When God dreamed of a leader for God’s people, he sent someone who could heal them. People came from all over the countryside and set their sick friends and family members in the market place hoping Jesus would come close enough to them that they might be healed.
Jesus is the place we can safely bring our brokenness. Jesus is the person to whom we can bring the parts of our lives that need healing.
How can we be helpful shepherds, filled with compassion for God’s flock? And I mean that quite literally. How are we going to care for our fellow sheep?
think about the times in my life where I was needed healing and I realize the people who were shepherds to me in my distress were active in their caring.

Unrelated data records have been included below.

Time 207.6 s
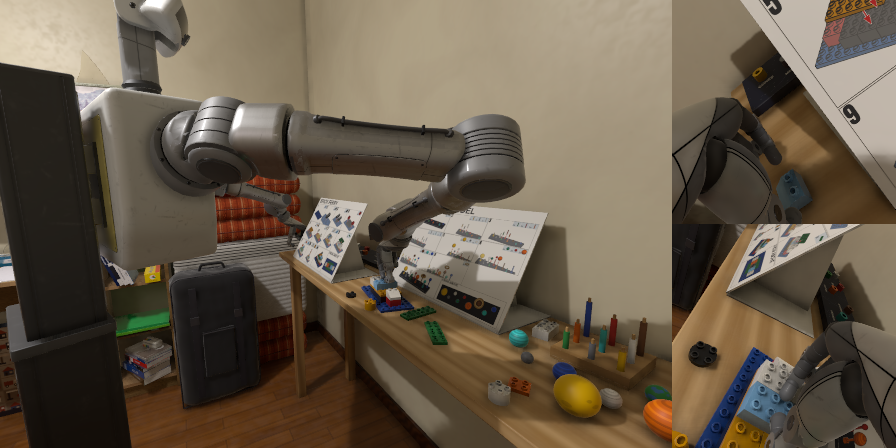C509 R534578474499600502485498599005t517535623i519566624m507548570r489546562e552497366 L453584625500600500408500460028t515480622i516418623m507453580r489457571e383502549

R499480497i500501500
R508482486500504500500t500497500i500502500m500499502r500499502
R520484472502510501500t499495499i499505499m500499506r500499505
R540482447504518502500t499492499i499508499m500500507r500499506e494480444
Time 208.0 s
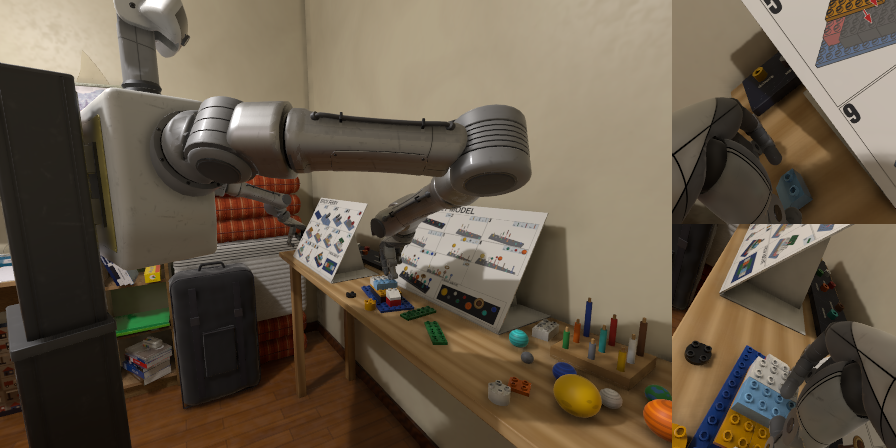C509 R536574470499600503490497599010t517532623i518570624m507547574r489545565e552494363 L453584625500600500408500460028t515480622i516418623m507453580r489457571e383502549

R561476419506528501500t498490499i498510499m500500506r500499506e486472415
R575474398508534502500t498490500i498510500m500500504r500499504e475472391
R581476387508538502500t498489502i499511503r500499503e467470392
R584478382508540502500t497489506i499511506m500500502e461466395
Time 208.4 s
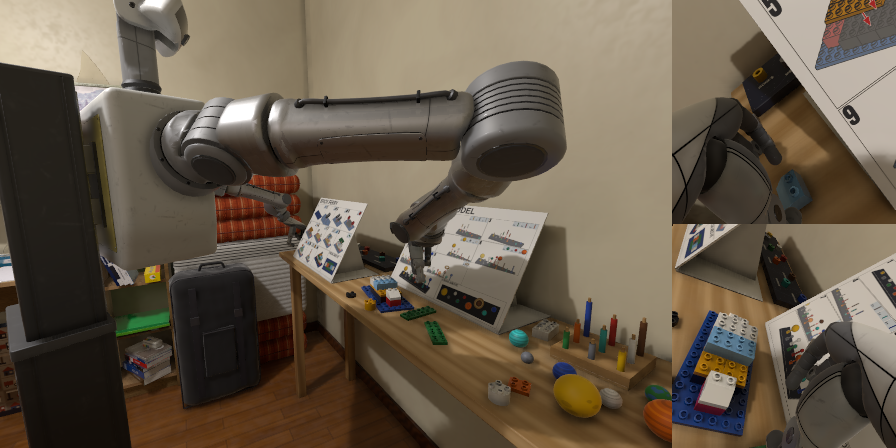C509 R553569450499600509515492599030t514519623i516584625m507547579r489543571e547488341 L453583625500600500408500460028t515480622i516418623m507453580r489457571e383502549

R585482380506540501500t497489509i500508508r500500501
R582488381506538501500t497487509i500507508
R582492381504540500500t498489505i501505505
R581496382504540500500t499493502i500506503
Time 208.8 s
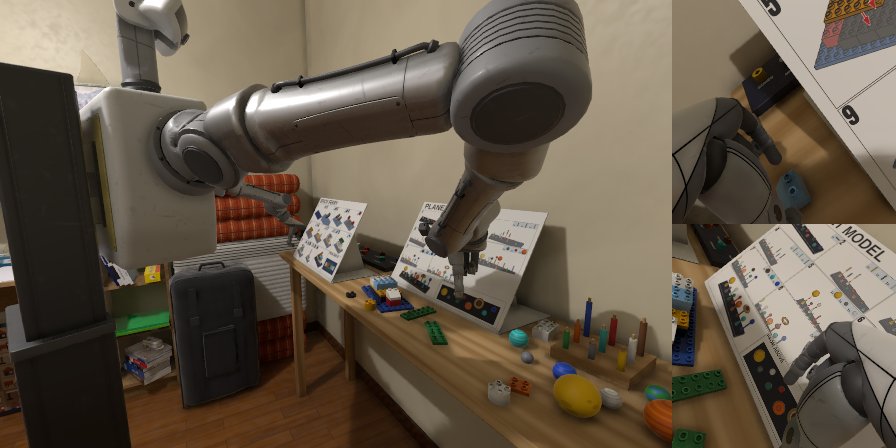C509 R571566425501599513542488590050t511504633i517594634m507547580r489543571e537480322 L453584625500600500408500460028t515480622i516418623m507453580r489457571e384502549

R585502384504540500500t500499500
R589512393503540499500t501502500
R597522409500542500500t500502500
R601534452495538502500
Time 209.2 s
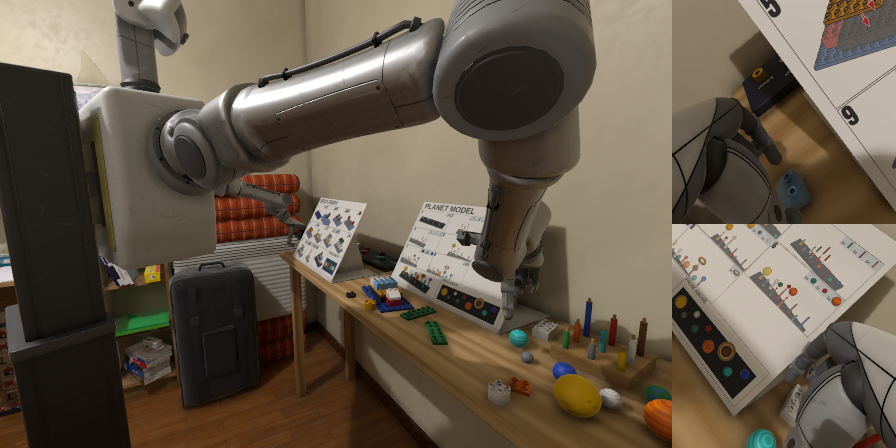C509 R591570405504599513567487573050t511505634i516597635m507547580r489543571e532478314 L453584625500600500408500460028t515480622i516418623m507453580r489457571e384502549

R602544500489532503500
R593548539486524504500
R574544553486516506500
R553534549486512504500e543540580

They were shepherds who stood next to me with their rod and their staff to comfort me and keep me safe.
They were shepherds who prepared a feast for me, or at least took me out to lunch.
They were shepherds who made me lie down in green pastures when I was overwhelmed and exhausted.
They were shepherds who advocated on my behalf and called me back to right paths for his name’s sake.
While their actions were not always big or public, they were powerful. I knew they were with me, and for me, and that I was not alone.
As Jesus came ashore that day, he had compassion on the crowd because they were like sheep without a shepherd. We can never be Jesus level shepherds.
I want to be clear that our role in this story, when we aren’t being the scattered sheep, is to be the part of the flock who get called up to help the shepherd. He is “capital S” Shepherd. We are merely understudies, “lower case s” shepherds.
But even when we feel weary, when the job seems to never end, when the needs of the community seem like a bottomless well that we can never fill, we are still called to have compassion on the crowd, because they are like sheep without a shepherd. And they need to know we are with them and for them and that they are not alone.
Congressman John Lewis died a year ago this weekend, and not long before his death, a reporter asked him “what he would say to people who feel as though they have already been giving it their all but nothing seems to change.” Lewis answered: “You must be able and prepared to give until you cannot give any more. We must use our time and our space on this little planet that we call Earth to make a lasting contribution, to leave it a little better than we found it, and now that need is greater than ever before.”
“Do not get lost in a sea of despair,” Lewis tweeted almost exactly a year before his death. “Do not become bitter or hostile. Be hopeful, be optimistic. Never, ever be afraid to make some noise and get in good trouble, necessary trouble. We will find a way to make a way out of no way.”
John Lewis was a good sheep who took seriously his call to be a good shepherd too.
Friends, it is a gift to be back together, where we can come to Jesus with the brokenness of our lives and of our world and work for healing and wholeness for ourselves and for the rest of God’s flock.
Where do you recognize yourself in these stories today?
You may be a sheep safe and happy to gambole about on the hillside, without a worry or care. You may feel lost, or at risk from the big bad wolves of the world. You may feel more like a shepherd, able to stand witness and protect. You may have been carried here today on the prayers of other people, hoping Jesus will come close enough to heal you.
However you see yourself in God’s flock, I pray you will know in the depths of your soul, that there is room for you in this pasture. The Lord is our shepherd, we shall not want. We are not sheep without a shepherd. Thanks be to God. Amen.